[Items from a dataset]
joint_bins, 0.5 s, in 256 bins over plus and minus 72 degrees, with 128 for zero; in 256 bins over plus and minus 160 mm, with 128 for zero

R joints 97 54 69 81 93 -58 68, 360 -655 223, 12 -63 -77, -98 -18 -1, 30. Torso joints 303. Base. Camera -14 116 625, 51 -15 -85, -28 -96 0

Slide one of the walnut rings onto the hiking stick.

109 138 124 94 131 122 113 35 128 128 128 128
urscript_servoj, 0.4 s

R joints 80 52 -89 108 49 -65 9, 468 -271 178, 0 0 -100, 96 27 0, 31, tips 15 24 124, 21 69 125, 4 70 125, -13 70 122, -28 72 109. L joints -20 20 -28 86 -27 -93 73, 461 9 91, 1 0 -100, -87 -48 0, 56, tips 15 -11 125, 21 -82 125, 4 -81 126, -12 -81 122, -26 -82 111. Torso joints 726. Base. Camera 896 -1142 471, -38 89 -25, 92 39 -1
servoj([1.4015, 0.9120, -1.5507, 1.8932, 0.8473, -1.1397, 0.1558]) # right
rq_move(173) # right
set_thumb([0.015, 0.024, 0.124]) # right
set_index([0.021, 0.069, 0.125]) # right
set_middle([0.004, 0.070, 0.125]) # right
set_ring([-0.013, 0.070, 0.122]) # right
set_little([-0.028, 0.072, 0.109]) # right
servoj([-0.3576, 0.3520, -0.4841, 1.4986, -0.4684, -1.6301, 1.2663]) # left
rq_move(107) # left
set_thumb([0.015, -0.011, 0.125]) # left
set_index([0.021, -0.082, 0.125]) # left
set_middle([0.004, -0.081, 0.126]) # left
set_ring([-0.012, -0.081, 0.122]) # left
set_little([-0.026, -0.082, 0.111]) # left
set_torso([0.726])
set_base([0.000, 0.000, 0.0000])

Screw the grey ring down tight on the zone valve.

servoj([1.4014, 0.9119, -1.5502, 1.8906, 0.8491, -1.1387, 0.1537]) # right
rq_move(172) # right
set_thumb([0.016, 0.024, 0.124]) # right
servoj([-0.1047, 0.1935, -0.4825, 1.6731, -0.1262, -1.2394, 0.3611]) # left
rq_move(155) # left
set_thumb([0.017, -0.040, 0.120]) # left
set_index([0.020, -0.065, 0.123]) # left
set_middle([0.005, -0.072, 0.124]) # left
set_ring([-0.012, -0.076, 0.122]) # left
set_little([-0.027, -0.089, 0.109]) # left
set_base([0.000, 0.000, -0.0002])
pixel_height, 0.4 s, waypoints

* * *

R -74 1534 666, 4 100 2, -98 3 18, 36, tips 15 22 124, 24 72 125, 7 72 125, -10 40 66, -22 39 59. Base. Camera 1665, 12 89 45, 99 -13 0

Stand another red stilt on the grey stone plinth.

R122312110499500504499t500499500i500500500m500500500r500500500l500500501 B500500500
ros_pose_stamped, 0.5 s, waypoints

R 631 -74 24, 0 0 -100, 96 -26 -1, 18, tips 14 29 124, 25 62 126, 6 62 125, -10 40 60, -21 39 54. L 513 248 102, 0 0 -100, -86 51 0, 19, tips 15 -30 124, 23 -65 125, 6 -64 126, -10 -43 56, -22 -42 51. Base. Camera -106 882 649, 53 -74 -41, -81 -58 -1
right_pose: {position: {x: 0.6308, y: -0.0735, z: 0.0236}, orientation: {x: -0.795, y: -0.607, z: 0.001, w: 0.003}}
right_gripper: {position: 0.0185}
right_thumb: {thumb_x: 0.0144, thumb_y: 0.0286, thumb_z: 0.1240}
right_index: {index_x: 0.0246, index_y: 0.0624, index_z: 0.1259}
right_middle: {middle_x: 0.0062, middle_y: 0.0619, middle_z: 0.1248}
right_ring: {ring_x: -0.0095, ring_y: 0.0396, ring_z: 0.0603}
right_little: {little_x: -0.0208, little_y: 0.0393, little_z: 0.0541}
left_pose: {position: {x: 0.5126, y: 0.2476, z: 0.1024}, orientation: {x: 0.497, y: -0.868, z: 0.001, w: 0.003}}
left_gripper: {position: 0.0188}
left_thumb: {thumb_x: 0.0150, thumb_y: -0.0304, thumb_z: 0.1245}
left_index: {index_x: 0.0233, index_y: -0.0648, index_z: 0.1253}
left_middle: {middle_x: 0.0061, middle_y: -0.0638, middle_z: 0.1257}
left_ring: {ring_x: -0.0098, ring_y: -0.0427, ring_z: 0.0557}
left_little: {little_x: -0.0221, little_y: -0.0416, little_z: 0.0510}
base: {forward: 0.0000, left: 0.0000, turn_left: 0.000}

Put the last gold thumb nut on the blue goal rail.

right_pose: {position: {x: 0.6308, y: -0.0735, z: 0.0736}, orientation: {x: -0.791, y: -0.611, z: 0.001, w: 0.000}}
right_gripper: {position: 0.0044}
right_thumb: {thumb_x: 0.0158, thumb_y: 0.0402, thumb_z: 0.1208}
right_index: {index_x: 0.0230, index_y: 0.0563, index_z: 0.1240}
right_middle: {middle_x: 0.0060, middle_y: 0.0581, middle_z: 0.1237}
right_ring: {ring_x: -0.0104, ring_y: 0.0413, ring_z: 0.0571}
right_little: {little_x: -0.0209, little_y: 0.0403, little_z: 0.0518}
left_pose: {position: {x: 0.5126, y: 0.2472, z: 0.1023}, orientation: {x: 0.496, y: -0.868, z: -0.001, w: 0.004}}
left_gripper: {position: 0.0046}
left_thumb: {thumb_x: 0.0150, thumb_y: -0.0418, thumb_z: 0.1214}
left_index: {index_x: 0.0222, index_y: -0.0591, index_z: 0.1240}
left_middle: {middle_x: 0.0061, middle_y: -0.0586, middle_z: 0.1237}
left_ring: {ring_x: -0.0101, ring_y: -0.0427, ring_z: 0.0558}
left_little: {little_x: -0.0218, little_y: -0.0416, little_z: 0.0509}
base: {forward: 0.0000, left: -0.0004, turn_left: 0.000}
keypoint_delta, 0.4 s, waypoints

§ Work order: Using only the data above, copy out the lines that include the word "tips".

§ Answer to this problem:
R joints 80 52 -89 108 49 -65 9, 468 -271 178, 0 0 -100, 96 27 0, 31, tips 15 24 124, 21 69 125, 4 70 125, -13 70 122, -28 72 109. L joints -20 20 -28 86 -27 -93 73, 461 9 91, 1 0 -100, -87 -48 0, 56, tips 15 -11 125, 21 -82 125, 4 -81 126, -12 -81 122, -26 -82 111. Torso joints 726. Base. Camera 896 -1142 471, -38 89 -25, 92 39 -1
R -74 1534 666, 4 100 2, -98 3 18, 36, tips 15 22 124, 24 72 125, 7 72 125, -10 40 66, -22 39 59. Base. Camera 1665, 12 89 45, 99 -13 0
R 631 -74 24, 0 0 -100, 96 -26 -1, 18, tips 14 29 124, 25 62 126, 6 62 125, -10 40 60, -21 39 54. L 513 248 102, 0 0 -100, -86 51 0, 19, tips 15 -30 124, 23 -65 125, 6 -64 126, -10 -43 56, -22 -42 51. Base. Camera -106 882 649, 53 -74 -41, -81 -58 -1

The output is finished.